Taguchi design and optimization of the PLA/PCL composite filament with plasticizer and compatibilizer additives for optimal 3D printing

3D printing (3DP) has brought endless possibilities to the manufacturing industry. Biodegradable high-polymer materials such as polylactic acid (PLA) and polycaprolactone (PCL) have attracted widespread attention. However, to optimize printing performance, this study prepared six PLA/PCL composite materials with ratios of 4:6, 5:5, and 6:4, by adding Polyethylene Glycol 4000 (PEG 4000) as a plasticizer and nano silica as a reinforcing agent. Parameters that can affect printing quality, including formulation, printing temperature (150, 170, and 190 degrees C), filling density (305, 40%, and 50%), and printing speed (20, 30, and 40 mm/s), were examined and optimized. The optimal factor level combination determined by Taguchi fractional factorial design were silica addition 0.6 g, PLA content 60 wt%, printing temperature 190 degrees C, infill density 50%, and printing speed 20 mm/s.

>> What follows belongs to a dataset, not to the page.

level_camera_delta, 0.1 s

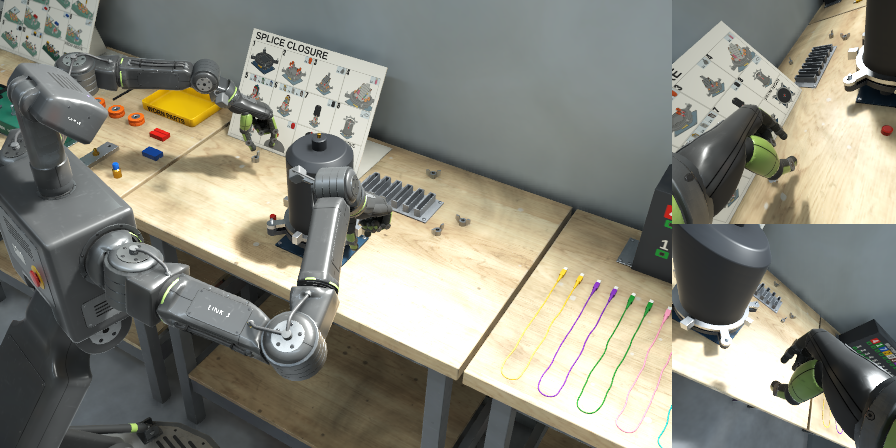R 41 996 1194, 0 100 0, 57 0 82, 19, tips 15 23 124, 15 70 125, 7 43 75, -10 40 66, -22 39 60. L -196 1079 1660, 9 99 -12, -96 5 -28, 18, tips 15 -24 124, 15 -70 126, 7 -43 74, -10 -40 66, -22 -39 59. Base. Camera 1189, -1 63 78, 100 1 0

The obtained minimum error value was 0.338 mm. Analysis of variance revealed the statistical significance of PLA content and printing temperature. A general linear model was established for result prediction, showing a difference of 9.25% from the actual error values. SEM results indicated poor compatibility between PLA and PCL in the meltblended mixture, while the addition of SiO2 nanoparticles facilitated PCL and PLA crystallization. DSC analysis demonstrated that the incorporation of PLC and SiO2 led to an increase in crystallinity, with 5PLA/5PCL/SiO2 exhibiting the highest crystallinity at 51.4%. Tensile testing results showed that the addition of 50 wt% PCL to PLA significantly improved the fracture elongation of the PLA/PCL material with a 5:5 formulation, averaging about 4 times higher than that of pure PLA, while the tensile strength decreased by 1.5 times. This study not only expands the research on PLA/PCL blends but also provides process guidance for 3D printing of the materials.